Your screaming has turned into uncontrollable sobbing. You want out of his nightmare. You tell him so, and one of his hands moves from your back to the top of your head, running it down the length of your hair.
He does this a few times before tucking a strand of your hair behind your ear. He leans forward, and you can feel his breath, warm and unyieldingly safe. You don't know why you let yourself sag against him in relief.
"My dear Captain," he rumbles. You want to tune him out, but you can't. You have no choice. The manor has too much of a hold on the two of you. You want to correct him, tell him who you once were. That holds no bearing now. You are no longer the district attorney who was once friends with the Mayor or the Colonel or the Detective or the Seer. You are now a heist partner. A pirate's crew mate. An adventurer's apprentice. A prison inmate. The bearer of an anomaly. A love interest. A hostage. The captain of a spaceship. So many roles he has picked out for you, in which you get to be in the lead role alongside him.

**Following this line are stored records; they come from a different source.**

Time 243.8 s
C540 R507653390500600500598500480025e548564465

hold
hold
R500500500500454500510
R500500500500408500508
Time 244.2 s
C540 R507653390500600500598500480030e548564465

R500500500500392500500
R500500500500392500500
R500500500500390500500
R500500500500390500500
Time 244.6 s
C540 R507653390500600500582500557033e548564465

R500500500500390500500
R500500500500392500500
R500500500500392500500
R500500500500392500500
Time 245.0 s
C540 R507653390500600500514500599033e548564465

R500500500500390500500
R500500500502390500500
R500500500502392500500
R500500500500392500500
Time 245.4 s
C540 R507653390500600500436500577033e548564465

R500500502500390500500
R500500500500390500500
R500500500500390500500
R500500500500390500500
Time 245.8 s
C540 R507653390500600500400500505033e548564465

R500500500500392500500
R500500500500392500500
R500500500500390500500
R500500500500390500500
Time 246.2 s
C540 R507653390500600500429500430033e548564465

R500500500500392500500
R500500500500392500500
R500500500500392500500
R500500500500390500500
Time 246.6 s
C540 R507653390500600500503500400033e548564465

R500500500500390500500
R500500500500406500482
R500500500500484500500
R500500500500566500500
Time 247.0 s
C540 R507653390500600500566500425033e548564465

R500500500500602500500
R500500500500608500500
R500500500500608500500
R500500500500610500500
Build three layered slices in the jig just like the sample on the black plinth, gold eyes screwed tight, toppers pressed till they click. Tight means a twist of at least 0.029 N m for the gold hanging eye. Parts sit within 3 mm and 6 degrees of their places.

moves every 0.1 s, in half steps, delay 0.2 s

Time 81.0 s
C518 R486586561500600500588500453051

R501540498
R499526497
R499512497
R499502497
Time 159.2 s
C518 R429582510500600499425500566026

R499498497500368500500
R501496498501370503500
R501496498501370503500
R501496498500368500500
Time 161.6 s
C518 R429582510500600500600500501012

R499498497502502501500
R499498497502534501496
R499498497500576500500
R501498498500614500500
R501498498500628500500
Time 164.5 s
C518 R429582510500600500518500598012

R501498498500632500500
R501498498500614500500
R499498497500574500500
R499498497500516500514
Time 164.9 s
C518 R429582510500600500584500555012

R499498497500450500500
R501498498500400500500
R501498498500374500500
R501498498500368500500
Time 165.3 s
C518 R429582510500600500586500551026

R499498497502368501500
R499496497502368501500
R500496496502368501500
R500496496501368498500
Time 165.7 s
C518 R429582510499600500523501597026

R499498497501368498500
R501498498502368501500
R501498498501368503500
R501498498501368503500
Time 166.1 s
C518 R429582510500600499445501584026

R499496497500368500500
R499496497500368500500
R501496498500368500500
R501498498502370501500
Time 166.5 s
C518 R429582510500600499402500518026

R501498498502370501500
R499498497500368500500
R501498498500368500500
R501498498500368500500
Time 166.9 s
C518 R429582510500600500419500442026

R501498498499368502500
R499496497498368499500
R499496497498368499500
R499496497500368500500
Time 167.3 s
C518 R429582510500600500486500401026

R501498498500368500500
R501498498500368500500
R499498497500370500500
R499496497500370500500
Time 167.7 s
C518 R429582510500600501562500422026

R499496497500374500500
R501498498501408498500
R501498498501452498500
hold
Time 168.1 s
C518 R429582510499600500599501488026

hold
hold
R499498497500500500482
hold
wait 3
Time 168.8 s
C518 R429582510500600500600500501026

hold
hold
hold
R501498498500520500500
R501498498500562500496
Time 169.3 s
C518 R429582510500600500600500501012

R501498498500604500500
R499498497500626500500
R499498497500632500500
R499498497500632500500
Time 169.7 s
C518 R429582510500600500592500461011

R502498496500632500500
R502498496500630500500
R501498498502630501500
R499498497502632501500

Life is not ours to choose, Damien, you think somberly. How did we get here?
Mark pitches his voice lower. “It’ll be alright. You’ll be alright, Captain. Let’s start over, shall we?”
You close your eyes. You don’t know if you will remember in the next iteration. Part of you hopes you don’t, and part of you hopes someone comes to set you free.
Behind your eyelids, blue rushes to meet you.